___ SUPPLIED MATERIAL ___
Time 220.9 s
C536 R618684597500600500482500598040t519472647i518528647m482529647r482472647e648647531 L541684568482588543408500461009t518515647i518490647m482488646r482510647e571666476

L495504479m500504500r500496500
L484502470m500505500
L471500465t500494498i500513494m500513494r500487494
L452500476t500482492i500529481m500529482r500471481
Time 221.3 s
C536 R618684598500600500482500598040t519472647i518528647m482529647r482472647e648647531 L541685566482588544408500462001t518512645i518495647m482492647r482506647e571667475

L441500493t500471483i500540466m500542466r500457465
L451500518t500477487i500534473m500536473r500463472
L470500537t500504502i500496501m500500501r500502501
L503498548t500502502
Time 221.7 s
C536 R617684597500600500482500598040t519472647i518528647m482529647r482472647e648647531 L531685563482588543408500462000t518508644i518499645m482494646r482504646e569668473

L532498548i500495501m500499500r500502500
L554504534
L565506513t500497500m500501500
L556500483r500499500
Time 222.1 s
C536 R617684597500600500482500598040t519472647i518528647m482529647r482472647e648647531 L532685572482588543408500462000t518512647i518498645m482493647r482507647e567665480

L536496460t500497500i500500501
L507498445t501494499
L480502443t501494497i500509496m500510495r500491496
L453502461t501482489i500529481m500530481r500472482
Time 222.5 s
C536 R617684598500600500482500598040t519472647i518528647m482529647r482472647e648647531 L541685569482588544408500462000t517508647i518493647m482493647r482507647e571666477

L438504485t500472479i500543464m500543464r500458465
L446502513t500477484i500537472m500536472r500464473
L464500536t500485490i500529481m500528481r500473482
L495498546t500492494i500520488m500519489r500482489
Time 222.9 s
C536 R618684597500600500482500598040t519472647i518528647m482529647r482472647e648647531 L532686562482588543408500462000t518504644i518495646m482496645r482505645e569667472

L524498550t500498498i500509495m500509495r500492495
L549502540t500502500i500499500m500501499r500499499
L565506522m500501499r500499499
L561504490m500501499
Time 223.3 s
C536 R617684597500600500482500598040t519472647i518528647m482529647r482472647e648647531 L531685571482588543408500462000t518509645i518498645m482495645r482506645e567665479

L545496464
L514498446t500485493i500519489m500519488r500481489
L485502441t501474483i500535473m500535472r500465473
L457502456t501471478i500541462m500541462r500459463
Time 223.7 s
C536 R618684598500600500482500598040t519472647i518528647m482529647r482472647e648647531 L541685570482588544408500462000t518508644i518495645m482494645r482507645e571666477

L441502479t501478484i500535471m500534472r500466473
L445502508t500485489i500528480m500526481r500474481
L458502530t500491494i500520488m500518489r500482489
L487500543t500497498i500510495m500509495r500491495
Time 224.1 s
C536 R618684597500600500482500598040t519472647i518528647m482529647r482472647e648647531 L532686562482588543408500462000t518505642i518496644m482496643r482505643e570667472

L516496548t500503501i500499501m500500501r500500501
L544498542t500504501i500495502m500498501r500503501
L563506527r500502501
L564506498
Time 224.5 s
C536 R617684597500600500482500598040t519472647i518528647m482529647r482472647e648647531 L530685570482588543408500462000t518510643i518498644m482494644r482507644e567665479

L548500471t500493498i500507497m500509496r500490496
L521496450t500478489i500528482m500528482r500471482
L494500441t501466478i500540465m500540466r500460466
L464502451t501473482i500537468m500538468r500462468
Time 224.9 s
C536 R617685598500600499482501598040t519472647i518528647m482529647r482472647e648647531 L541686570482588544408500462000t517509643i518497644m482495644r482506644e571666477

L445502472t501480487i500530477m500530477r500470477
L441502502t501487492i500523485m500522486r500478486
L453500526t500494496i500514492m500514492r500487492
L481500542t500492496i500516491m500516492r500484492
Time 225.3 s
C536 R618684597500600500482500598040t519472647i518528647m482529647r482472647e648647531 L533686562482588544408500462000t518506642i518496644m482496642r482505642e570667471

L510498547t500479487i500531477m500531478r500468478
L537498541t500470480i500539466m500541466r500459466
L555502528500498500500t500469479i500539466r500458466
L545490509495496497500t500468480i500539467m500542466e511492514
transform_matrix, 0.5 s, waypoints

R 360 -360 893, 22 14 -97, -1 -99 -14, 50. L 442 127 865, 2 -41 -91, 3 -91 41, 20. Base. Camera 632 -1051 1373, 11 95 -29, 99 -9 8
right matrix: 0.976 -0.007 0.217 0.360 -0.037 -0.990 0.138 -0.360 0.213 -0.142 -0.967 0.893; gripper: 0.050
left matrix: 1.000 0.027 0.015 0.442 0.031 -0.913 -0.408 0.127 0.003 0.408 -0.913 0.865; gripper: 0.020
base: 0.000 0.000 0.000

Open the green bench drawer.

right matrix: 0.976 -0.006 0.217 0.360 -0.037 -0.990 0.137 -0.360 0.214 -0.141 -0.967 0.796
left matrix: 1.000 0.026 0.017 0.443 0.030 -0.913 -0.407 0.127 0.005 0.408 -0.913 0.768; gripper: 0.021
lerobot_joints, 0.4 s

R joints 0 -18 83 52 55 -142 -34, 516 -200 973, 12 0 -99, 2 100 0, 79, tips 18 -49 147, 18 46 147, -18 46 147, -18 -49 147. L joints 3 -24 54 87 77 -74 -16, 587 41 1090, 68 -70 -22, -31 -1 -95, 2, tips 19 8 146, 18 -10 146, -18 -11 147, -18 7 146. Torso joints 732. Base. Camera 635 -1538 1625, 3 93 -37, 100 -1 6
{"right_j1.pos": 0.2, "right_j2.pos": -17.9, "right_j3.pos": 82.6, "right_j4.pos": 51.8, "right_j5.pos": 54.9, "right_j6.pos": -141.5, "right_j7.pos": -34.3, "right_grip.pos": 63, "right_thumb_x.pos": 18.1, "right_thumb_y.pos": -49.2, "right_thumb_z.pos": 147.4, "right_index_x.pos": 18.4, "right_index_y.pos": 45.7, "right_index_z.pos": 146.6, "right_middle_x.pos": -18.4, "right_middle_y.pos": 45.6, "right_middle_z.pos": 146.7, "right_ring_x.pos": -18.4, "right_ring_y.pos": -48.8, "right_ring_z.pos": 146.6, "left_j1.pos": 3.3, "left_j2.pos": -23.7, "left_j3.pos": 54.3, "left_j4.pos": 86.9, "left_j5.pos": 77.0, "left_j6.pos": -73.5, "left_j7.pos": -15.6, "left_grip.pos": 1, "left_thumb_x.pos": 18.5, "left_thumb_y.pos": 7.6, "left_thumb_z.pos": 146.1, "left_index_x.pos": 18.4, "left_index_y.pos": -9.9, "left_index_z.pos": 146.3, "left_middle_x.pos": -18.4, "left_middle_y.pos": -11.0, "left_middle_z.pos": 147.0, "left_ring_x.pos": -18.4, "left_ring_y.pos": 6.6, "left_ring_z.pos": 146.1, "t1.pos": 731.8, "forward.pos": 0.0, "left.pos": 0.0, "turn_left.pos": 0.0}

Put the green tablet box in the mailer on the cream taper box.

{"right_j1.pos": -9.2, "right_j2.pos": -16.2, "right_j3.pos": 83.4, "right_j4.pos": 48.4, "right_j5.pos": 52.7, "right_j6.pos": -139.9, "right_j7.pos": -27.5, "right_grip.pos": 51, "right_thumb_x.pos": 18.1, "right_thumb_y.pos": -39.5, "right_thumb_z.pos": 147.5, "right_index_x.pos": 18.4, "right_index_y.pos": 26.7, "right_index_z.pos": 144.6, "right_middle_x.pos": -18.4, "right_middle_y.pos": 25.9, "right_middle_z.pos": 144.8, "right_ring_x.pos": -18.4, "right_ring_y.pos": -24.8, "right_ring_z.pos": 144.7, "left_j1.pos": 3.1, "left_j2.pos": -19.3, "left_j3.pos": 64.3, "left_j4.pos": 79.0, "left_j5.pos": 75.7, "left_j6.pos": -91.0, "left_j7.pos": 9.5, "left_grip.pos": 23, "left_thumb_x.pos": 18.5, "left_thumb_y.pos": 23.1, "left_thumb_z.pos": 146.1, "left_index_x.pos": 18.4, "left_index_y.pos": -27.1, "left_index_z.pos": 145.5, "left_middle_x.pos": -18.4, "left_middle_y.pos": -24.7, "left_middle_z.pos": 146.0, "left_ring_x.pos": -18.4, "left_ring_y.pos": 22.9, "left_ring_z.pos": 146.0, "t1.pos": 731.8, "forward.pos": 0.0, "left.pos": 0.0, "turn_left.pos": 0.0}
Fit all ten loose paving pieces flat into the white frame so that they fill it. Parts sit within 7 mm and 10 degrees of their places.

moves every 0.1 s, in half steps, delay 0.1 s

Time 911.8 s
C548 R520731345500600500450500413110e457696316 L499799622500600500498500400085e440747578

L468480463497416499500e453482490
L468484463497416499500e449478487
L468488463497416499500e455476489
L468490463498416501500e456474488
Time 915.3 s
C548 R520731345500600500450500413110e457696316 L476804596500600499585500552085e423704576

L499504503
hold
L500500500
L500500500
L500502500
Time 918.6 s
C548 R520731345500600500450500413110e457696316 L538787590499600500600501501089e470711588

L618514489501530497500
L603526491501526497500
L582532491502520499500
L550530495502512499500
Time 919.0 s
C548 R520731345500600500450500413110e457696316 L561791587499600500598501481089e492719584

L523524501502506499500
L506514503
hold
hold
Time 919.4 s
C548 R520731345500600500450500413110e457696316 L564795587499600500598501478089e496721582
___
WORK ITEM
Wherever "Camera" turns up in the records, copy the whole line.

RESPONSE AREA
R 360 -360 893, 22 14 -97, -1 -99 -14, 50. L 442 127 865, 2 -41 -91, 3 -91 41, 20. Base. Camera 632 -1051 1373, 11 95 -29, 99 -9 8
R joints 0 -18 83 52 55 -142 -34, 516 -200 973, 12 0 -99, 2 100 0, 79, tips 18 -49 147, 18 46 147, -18 46 147, -18 -49 147. L joints 3 -24 54 87 77 -74 -16, 587 41 1090, 68 -70 -22, -31 -1 -95, 2, tips 19 8 146, 18 -10 146, -18 -11 147, -18 7 146. Torso joints 732. Base. Camera 635 -1538 1625, 3 93 -37, 100 -1 6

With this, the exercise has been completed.